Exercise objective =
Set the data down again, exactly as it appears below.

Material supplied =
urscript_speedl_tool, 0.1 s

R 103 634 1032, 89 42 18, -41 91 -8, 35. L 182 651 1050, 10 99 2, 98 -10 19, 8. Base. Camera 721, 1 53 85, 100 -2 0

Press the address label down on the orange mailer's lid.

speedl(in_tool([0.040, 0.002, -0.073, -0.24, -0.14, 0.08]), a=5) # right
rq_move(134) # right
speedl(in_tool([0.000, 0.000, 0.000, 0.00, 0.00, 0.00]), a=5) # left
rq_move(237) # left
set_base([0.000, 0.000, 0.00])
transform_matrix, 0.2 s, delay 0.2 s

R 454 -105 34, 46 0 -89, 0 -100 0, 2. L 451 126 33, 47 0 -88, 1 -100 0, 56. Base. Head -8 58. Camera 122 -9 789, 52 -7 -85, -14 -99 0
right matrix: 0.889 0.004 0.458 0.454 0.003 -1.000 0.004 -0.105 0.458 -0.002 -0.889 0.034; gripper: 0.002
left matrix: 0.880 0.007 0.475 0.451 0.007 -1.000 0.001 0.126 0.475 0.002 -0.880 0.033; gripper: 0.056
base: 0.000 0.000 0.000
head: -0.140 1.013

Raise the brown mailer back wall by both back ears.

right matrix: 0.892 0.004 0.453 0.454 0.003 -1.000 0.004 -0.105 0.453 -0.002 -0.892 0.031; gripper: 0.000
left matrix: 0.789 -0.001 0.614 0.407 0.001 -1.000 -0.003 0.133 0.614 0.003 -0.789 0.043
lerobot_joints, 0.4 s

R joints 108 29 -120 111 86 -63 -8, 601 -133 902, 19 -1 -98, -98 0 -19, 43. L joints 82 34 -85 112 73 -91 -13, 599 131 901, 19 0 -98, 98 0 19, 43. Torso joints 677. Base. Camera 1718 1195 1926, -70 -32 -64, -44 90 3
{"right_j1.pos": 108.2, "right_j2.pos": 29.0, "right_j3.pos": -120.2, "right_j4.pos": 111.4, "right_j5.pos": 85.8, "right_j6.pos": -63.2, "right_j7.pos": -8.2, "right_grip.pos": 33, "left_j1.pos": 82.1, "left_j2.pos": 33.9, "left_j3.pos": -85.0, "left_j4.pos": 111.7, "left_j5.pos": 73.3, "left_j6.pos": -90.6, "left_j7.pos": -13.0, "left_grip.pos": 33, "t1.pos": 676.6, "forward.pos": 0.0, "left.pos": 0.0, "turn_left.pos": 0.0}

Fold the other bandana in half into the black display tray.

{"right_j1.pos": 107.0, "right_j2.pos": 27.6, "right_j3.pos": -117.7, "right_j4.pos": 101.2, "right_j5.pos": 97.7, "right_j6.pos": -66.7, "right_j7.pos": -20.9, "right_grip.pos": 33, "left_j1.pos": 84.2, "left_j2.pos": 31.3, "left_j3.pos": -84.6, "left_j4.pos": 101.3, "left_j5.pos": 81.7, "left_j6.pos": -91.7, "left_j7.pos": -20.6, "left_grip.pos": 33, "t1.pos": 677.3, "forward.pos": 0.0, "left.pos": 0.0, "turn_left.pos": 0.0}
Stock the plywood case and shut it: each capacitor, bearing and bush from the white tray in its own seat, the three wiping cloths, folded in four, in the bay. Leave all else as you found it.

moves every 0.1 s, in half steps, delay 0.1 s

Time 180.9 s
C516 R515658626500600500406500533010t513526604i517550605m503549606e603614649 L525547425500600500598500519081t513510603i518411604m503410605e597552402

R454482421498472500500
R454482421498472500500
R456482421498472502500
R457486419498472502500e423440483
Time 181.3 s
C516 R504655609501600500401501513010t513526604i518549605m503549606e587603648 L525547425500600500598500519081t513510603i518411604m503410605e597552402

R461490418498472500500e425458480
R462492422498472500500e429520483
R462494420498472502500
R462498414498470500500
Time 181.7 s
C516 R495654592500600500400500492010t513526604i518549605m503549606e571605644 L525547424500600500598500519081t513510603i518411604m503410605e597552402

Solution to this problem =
urscript_speedl_tool, 0.1 s

R 103 634 1032, 89 42 18, -41 91 -8, 35. L 182 651 1050, 10 99 2, 98 -10 19, 8. Base. Camera 721, 1 53 85, 100 -2 0

Press the address label down on the orange mailer's lid.

speedl(in_tool([0.040, 0.002, -0.073, -0.24, -0.14, 0.08]), a=5) # right
rq_move(134) # right
speedl(in_tool([0.000, 0.000, 0.000, 0.00, 0.00, 0.00]), a=5) # left
rq_move(237) # left
set_base([0.000, 0.000, 0.00])
transform_matrix, 0.2 s, delay 0.2 s

R 454 -105 34, 46 0 -89, 0 -100 0, 2. L 451 126 33, 47 0 -88, 1 -100 0, 56. Base. Head -8 58. Camera 122 -9 789, 52 -7 -85, -14 -99 0
right matrix: 0.889 0.004 0.458 0.454 0.003 -1.000 0.004 -0.105 0.458 -0.002 -0.889 0.034; gripper: 0.002
left matrix: 0.880 0.007 0.475 0.451 0.007 -1.000 0.001 0.126 0.475 0.002 -0.880 0.033; gripper: 0.056
base: 0.000 0.000 0.000
head: -0.140 1.013

Raise the brown mailer back wall by both back ears.

right matrix: 0.892 0.004 0.453 0.454 0.003 -1.000 0.004 -0.105 0.453 -0.002 -0.892 0.031; gripper: 0.000
left matrix: 0.789 -0.001 0.614 0.407 0.001 -1.000 -0.003 0.133 0.614 0.003 -0.789 0.043
lerobot_joints, 0.4 s

R joints 108 29 -120 111 86 -63 -8, 601 -133 902, 19 -1 -98, -98 0 -19, 43. L joints 82 34 -85 112 73 -91 -13, 599 131 901, 19 0 -98, 98 0 19, 43. Torso joints 677. Base. Camera 1718 1195 1926, -70 -32 -64, -44 90 3
{"right_j1.pos": 108.2, "right_j2.pos": 29.0, "right_j3.pos": -120.2, "right_j4.pos": 111.4, "right_j5.pos": 85.8, "right_j6.pos": -63.2, "right_j7.pos": -8.2, "right_grip.pos": 33, "left_j1.pos": 82.1, "left_j2.pos": 33.9, "left_j3.pos": -85.0, "left_j4.pos": 111.7, "left_j5.pos": 73.3, "left_j6.pos": -90.6, "left_j7.pos": -13.0, "left_grip.pos": 33, "t1.pos": 676.6, "forward.pos": 0.0, "left.pos": 0.0, "turn_left.pos": 0.0}

Fold the other bandana in half into the black display tray.

{"right_j1.pos": 107.0, "right_j2.pos": 27.6, "right_j3.pos": -117.7, "right_j4.pos": 101.2, "right_j5.pos": 97.7, "right_j6.pos": -66.7, "right_j7.pos": -20.9, "right_grip.pos": 33, "left_j1.pos": 84.2, "left_j2.pos": 31.3, "left_j3.pos": -84.6, "left_j4.pos": 101.3, "left_j5.pos": 81.7, "left_j6.pos": -91.7, "left_j7.pos": -20.6, "left_grip.pos": 33, "t1.pos": 677.3, "forward.pos": 0.0, "left.pos": 0.0, "turn_left.pos": 0.0}
Stock the plywood case and shut it: each capacitor, bearing and bush from the white tray in its own seat, the three wiping cloths, folded in four, in the bay. Leave all else as you found it.

moves every 0.1 s, in half steps, delay 0.1 s

Time 180.9 s
C516 R515658626500600500406500533010t513526604i517550605m503549606e603614649 L525547425500600500598500519081t513510603i518411604m503410605e597552402

R454482421498472500500
R454482421498472500500
R456482421498472502500
R457486419498472502500e423440483
Time 181.3 s
C516 R504655609501600500401501513010t513526604i518549605m503549606e587603648 L525547425500600500598500519081t513510603i518411604m503410605e597552402

R461490418498472500500e425458480
R462492422498472500500e429520483
R462494420498472502500
R462498414498470500500
Time 181.7 s
C516 R495654592500600500400500492010t513526604i518549605m503549606e571605644 L525547424500600500598500519081t513510603i518411604m503410605e597552402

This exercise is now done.